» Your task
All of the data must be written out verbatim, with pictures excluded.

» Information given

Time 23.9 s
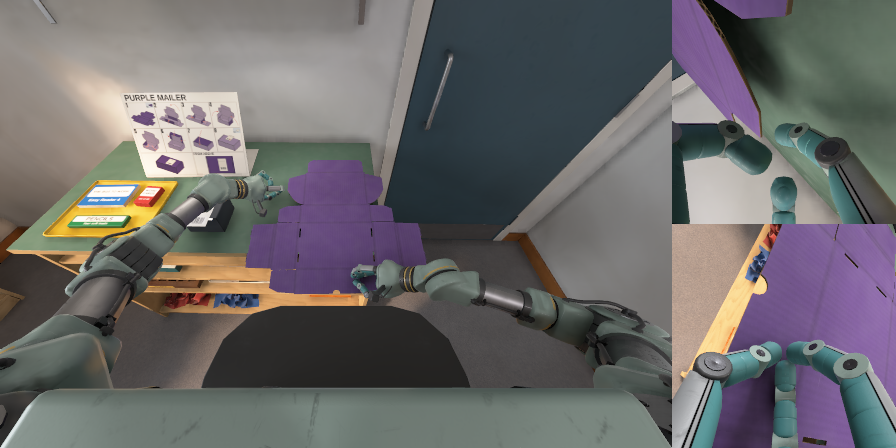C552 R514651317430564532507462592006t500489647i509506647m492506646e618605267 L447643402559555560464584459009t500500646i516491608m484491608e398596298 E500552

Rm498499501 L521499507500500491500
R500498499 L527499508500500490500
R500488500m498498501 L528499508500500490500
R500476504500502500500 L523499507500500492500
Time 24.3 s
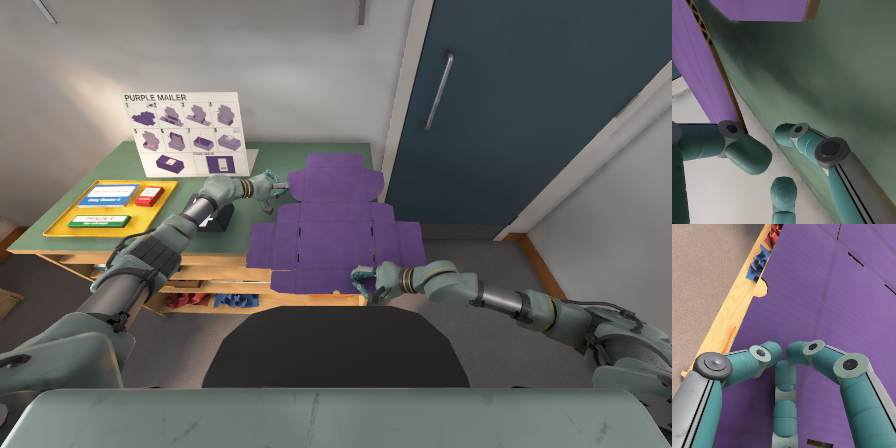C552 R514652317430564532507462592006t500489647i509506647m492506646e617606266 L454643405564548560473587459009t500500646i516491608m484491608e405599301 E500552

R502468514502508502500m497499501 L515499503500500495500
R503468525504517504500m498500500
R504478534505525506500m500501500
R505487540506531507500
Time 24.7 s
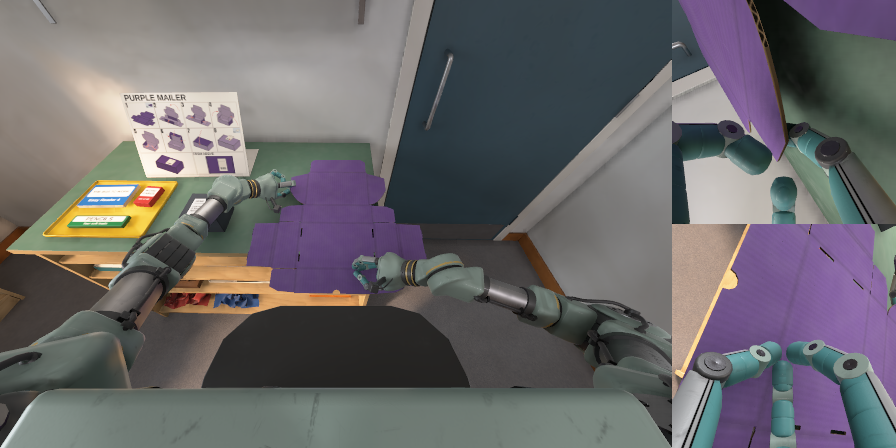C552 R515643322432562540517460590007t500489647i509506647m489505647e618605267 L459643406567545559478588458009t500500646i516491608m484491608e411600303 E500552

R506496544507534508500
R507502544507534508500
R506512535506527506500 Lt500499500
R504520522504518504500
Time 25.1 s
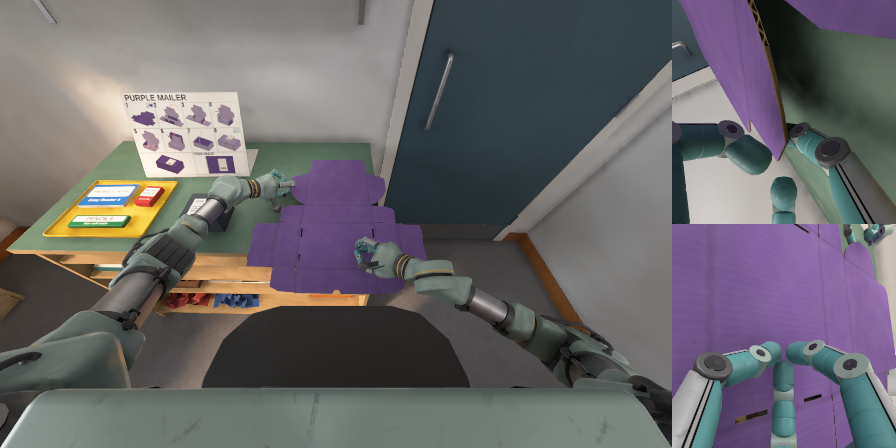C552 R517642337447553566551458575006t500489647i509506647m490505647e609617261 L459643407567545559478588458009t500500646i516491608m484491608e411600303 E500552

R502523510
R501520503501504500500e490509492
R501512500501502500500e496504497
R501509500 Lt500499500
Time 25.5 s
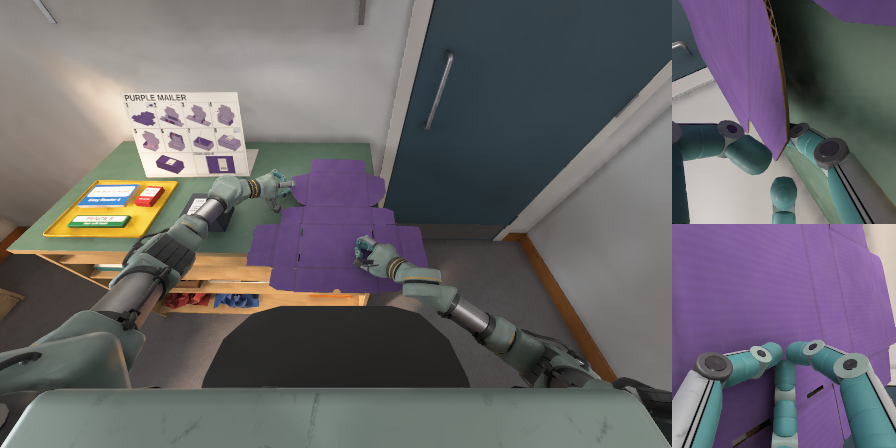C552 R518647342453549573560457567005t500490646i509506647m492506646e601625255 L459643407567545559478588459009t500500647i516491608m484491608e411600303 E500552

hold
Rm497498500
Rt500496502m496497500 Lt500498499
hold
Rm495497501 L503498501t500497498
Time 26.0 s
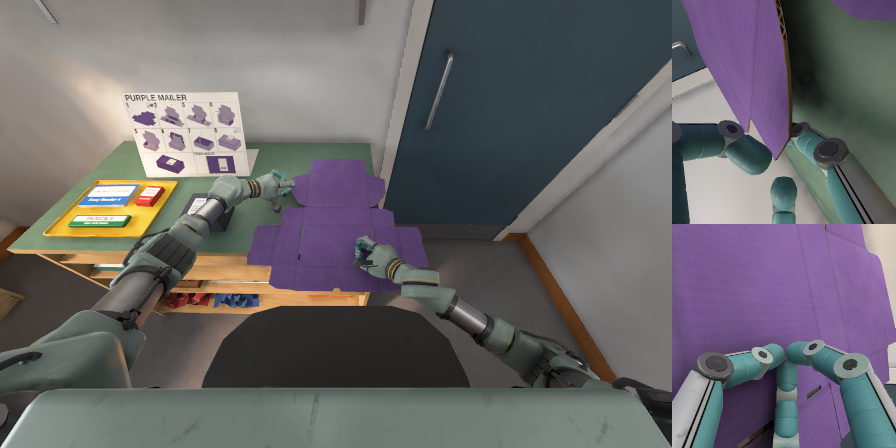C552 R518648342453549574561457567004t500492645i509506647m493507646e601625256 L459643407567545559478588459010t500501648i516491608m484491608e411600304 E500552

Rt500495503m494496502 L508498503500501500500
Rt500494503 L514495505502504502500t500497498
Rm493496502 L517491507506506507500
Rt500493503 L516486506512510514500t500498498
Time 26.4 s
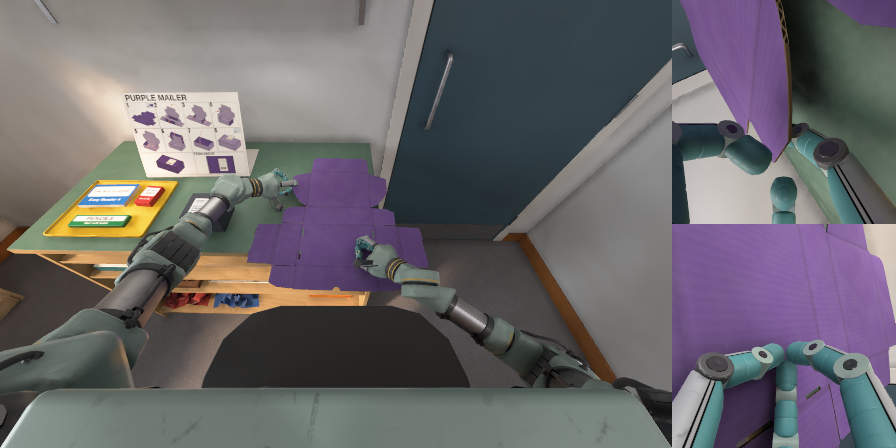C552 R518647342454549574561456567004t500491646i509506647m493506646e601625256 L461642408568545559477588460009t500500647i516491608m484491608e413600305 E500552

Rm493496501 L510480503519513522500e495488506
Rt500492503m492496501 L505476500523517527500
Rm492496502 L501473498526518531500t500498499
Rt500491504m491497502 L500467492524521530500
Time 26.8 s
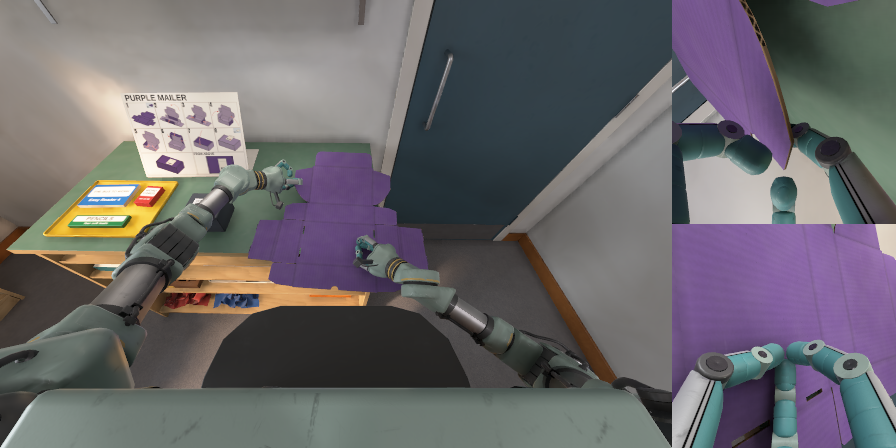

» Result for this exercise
Time 23.9 s
C552 R514651317430564532507462592006t500489647i509506647m492506646e618605267 L447643402559555560464584459009t500500646i516491608m484491608e398596298 E500552

Rm498499501 L521499507500500491500
R500498499 L527499508500500490500
R500488500m498498501 L528499508500500490500
R500476504500502500500 L523499507500500492500
Time 24.3 s
C552 R514652317430564532507462592006t500489647i509506647m492506646e617606266 L454643405564548560473587459009t500500646i516491608m484491608e405599301 E500552

R502468514502508502500m497499501 L515499503500500495500
R503468525504517504500m498500500
R504478534505525506500m500501500
R505487540506531507500
Time 24.7 s
C552 R515643322432562540517460590007t500489647i509506647m489505647e618605267 L459643406567545559478588458009t500500646i516491608m484491608e411600303 E500552

R506496544507534508500
R507502544507534508500
R506512535506527506500 Lt500499500
R504520522504518504500
Time 25.1 s
C552 R517642337447553566551458575006t500489647i509506647m490505647e609617261 L459643407567545559478588458009t500500646i516491608m484491608e411600303 E500552

R502523510
R501520503501504500500e490509492
R501512500501502500500e496504497
R501509500 Lt500499500
Time 25.5 s
C552 R518647342453549573560457567005t500490646i509506647m492506646e601625255 L459643407567545559478588459009t500500647i516491608m484491608e411600303 E500552

hold
Rm497498500
Rt500496502m496497500 Lt500498499
hold
Rm495497501 L503498501t500497498
Time 26.0 s
C552 R518648342453549574561457567004t500492645i509506647m493507646e601625256 L459643407567545559478588459010t500501648i516491608m484491608e411600304 E500552

Rt500495503m494496502 L508498503500501500500
Rt500494503 L514495505502504502500t500497498
Rm493496502 L517491507506506507500
Rt500493503 L516486506512510514500t500498498
Time 26.4 s
C552 R518647342454549574561456567004t500491646i509506647m493506646e601625256 L461642408568545559477588460009t500500647i516491608m484491608e413600305 E500552

Rm493496501 L510480503519513522500e495488506
Rt500492503m492496501 L505476500523517527500
Rm492496502 L501473498526518531500t500498499
Rt500491504m491497502 L500467492524521530500
Time 26.8 s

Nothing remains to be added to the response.